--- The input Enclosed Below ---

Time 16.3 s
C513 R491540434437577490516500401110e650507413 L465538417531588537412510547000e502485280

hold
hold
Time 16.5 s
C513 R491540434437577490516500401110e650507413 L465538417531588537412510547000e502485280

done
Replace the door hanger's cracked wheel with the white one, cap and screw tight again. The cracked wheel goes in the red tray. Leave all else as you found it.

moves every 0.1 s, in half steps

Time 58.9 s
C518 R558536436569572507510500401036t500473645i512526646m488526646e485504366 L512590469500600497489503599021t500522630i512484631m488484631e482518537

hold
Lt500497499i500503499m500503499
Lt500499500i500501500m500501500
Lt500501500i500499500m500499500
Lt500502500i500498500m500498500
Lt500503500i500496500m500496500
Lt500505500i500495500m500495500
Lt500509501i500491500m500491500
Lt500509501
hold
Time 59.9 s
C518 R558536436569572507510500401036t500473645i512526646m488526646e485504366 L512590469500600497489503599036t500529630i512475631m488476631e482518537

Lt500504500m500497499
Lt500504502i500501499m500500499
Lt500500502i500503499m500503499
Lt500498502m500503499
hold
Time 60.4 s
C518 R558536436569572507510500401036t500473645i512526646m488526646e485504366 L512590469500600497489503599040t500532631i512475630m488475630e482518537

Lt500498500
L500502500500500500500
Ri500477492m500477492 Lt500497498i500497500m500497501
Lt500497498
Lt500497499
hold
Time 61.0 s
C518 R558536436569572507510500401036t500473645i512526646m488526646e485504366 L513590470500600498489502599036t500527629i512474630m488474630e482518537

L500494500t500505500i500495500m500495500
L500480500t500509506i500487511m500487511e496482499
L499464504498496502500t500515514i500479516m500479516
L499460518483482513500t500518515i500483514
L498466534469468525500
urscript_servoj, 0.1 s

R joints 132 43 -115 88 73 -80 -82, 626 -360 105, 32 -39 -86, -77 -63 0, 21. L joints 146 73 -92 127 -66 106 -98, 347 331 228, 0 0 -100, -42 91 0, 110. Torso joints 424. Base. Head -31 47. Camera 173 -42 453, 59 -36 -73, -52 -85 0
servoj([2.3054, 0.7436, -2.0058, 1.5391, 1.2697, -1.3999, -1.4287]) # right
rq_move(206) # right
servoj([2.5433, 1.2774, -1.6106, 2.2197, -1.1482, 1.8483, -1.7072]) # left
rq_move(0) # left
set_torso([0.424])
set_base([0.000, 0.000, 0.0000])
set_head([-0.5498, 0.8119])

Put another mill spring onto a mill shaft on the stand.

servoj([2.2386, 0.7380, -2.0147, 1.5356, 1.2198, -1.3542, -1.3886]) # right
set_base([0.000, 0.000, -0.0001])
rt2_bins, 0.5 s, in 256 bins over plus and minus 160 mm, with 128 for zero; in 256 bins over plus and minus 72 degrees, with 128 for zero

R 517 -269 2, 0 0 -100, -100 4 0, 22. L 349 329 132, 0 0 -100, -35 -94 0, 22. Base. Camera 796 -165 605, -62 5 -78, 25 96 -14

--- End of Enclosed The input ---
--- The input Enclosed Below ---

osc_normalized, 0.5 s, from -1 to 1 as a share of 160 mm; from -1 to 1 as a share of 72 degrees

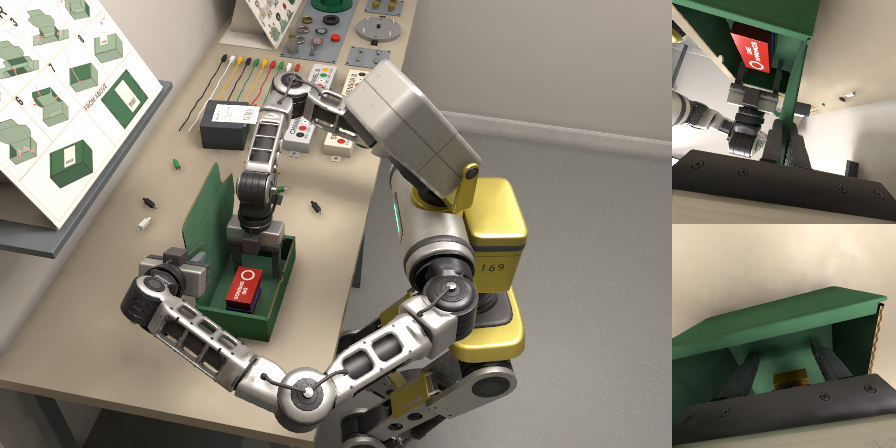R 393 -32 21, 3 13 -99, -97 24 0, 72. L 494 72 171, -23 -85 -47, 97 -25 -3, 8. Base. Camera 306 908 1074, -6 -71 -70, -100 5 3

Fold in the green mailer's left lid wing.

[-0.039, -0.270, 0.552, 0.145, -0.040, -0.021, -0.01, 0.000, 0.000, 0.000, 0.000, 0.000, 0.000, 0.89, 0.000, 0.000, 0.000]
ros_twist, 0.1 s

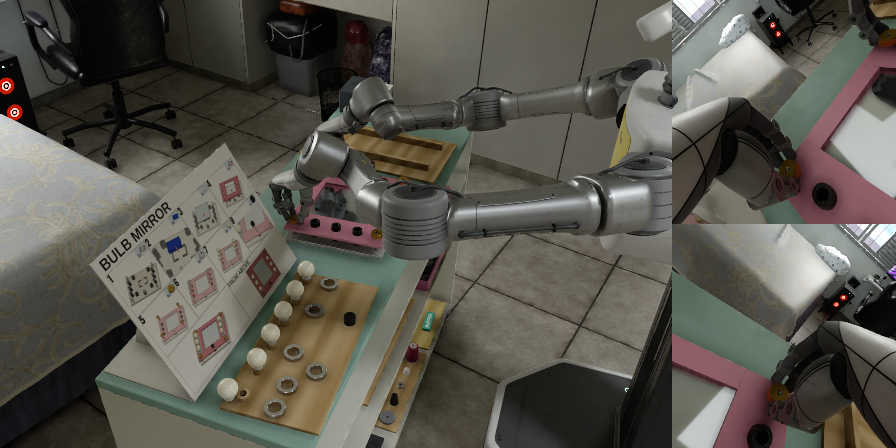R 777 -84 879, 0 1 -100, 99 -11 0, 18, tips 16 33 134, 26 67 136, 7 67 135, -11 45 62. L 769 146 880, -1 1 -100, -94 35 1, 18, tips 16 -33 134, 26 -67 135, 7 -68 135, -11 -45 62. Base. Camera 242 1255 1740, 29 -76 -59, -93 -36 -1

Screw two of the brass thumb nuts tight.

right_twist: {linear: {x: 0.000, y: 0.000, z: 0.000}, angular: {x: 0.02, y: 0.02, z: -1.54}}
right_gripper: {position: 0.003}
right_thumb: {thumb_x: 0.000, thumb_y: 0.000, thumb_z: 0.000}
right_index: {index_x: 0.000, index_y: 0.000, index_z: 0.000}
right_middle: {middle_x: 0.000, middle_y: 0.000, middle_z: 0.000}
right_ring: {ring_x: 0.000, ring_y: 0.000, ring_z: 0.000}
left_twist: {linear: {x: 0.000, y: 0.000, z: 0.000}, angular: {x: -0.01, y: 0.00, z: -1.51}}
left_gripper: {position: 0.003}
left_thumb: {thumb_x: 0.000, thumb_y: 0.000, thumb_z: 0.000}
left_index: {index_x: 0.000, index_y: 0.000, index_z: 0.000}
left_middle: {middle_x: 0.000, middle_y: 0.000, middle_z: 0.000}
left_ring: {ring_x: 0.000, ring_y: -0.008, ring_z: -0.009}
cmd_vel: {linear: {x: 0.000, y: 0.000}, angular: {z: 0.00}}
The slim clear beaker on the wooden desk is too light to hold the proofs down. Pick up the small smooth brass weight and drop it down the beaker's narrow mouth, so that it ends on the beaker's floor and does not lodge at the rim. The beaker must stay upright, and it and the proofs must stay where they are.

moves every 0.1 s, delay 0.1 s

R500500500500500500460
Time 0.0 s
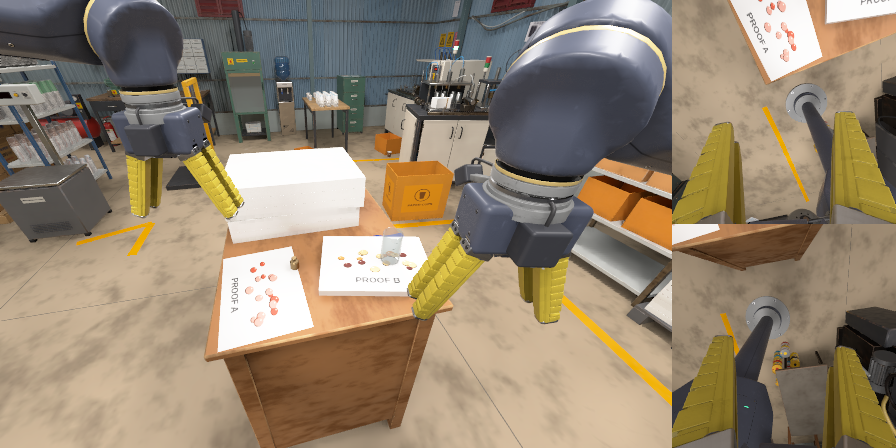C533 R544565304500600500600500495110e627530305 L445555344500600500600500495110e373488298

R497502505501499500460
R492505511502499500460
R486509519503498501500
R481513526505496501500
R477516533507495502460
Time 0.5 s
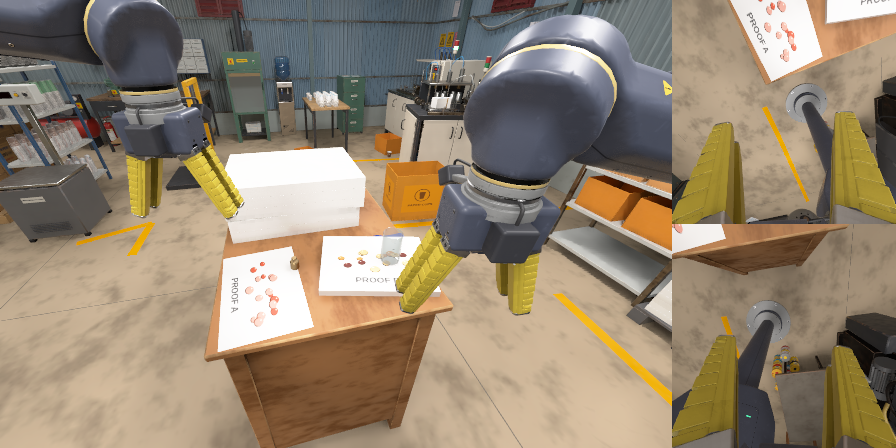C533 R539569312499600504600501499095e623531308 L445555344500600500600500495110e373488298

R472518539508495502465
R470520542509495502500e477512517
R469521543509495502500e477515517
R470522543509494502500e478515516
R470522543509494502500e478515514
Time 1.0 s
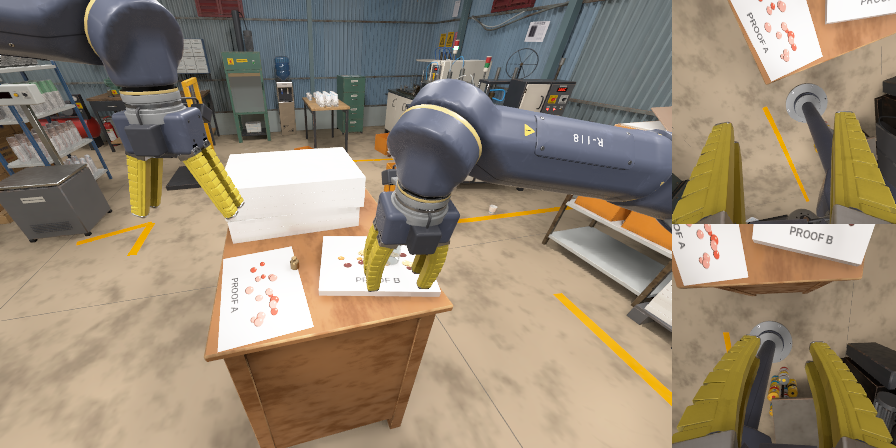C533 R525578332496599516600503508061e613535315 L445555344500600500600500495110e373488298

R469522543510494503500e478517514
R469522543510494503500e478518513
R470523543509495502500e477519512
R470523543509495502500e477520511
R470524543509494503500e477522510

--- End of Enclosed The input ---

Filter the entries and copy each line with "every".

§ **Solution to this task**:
moves every 0.1 s, in half steps
moves every 0.1 s, delay 0.1 s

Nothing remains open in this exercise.